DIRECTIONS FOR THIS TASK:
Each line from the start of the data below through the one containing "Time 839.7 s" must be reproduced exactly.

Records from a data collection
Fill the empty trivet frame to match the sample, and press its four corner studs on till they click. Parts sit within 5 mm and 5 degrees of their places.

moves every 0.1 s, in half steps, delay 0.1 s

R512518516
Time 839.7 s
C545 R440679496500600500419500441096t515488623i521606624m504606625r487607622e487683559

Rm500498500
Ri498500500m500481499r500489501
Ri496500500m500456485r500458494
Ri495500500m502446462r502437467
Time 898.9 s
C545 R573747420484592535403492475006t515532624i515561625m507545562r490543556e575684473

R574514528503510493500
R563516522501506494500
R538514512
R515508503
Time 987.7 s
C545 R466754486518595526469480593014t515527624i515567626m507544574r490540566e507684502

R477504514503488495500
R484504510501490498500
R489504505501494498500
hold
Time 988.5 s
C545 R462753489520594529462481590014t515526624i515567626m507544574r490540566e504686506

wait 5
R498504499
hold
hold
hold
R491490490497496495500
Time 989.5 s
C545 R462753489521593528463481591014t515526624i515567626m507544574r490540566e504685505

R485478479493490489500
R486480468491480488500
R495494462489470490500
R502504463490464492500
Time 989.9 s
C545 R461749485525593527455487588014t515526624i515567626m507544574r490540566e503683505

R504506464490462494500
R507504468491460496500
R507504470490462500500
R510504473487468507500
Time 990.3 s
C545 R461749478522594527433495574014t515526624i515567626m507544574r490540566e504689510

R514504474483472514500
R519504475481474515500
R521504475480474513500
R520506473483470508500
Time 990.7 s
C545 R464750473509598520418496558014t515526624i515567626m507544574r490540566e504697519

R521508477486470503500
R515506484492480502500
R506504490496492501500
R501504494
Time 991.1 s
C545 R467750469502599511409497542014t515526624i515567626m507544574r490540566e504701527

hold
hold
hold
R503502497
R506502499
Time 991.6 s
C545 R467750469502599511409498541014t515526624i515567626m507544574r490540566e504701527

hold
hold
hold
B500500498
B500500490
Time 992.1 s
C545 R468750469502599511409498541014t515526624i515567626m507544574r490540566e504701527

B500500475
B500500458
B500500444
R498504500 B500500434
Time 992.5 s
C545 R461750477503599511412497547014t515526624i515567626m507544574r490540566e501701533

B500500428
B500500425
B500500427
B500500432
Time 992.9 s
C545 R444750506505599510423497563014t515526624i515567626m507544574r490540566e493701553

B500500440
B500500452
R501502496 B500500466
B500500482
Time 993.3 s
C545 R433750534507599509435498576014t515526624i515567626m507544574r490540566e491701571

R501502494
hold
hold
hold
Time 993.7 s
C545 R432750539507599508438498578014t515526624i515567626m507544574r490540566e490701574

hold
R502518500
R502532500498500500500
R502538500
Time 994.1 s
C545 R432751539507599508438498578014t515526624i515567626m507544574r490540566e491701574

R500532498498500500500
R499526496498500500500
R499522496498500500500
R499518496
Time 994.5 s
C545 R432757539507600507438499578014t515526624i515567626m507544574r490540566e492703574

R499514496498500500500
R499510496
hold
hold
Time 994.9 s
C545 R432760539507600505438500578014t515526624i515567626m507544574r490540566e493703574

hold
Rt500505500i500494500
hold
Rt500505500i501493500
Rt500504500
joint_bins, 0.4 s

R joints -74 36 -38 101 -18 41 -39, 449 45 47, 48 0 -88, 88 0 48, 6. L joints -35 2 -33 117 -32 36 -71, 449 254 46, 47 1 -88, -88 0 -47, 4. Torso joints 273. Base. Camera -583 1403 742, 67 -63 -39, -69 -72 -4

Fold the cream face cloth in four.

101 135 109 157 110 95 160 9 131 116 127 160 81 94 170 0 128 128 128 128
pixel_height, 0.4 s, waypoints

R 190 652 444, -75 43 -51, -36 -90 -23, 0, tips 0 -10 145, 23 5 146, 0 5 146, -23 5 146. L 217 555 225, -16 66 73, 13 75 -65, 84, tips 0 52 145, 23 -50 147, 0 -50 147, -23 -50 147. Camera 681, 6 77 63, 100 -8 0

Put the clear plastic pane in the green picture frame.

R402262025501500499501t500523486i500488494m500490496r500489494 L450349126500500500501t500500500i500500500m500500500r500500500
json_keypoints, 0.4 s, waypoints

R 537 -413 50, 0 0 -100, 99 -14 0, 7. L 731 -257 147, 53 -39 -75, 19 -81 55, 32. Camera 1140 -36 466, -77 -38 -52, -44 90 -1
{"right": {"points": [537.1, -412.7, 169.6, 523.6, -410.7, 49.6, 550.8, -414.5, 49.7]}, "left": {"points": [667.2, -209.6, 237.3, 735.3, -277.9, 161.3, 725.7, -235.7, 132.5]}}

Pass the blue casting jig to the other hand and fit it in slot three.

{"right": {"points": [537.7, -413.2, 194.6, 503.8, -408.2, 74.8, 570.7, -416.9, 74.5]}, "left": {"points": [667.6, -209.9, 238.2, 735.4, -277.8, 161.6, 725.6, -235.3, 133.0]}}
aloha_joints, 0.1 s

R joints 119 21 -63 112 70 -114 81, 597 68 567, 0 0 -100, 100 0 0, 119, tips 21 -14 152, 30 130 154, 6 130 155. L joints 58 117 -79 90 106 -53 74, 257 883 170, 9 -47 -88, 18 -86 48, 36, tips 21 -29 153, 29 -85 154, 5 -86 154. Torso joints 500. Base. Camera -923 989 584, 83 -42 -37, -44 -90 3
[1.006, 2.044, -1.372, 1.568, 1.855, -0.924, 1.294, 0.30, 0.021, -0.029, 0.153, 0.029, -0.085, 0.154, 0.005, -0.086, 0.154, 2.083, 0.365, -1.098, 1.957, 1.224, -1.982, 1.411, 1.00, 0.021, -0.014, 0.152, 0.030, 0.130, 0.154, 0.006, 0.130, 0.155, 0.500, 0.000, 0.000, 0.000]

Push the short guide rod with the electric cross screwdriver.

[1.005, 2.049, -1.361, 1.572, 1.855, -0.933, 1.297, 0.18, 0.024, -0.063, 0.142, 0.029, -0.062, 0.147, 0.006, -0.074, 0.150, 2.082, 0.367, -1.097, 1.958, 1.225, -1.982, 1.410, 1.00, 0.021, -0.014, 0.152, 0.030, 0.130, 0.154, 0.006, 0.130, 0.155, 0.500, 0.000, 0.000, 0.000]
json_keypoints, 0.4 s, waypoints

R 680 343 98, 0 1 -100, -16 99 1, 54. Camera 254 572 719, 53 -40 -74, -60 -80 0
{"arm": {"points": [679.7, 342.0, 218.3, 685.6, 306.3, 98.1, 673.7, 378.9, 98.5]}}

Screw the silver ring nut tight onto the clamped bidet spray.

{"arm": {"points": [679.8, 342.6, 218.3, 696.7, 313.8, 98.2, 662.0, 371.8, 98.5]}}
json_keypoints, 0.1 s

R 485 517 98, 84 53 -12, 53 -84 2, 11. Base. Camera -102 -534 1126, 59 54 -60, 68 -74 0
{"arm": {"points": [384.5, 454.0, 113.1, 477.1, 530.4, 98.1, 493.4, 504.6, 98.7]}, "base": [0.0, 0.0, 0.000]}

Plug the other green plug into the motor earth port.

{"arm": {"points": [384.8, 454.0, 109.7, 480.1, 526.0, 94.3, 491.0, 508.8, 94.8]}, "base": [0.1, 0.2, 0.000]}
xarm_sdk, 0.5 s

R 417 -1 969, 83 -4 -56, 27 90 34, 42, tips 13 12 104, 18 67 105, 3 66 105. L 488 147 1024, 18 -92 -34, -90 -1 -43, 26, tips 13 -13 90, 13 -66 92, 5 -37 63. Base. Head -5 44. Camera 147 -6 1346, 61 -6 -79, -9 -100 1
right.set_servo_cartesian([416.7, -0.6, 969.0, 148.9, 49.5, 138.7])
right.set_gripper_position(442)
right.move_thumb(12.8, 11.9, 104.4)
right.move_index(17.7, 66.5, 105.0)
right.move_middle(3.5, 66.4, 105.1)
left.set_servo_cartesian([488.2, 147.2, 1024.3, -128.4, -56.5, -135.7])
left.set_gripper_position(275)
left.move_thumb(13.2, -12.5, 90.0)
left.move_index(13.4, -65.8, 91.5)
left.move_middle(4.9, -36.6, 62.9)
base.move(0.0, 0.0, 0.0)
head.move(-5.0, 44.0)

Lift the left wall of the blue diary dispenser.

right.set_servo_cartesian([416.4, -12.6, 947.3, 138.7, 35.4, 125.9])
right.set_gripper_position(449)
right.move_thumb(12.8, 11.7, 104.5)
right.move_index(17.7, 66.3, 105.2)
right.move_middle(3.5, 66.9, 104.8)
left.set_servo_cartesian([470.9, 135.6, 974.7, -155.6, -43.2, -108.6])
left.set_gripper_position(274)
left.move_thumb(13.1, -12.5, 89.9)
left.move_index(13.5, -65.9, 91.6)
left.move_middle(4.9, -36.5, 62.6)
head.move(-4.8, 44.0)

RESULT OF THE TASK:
Fill the empty trivet frame to match the sample, and press its four corner studs on till they click. Parts sit within 5 mm and 5 degrees of their places.

moves every 0.1 s, in half steps, delay 0.1 s

R512518516
Time 839.7 s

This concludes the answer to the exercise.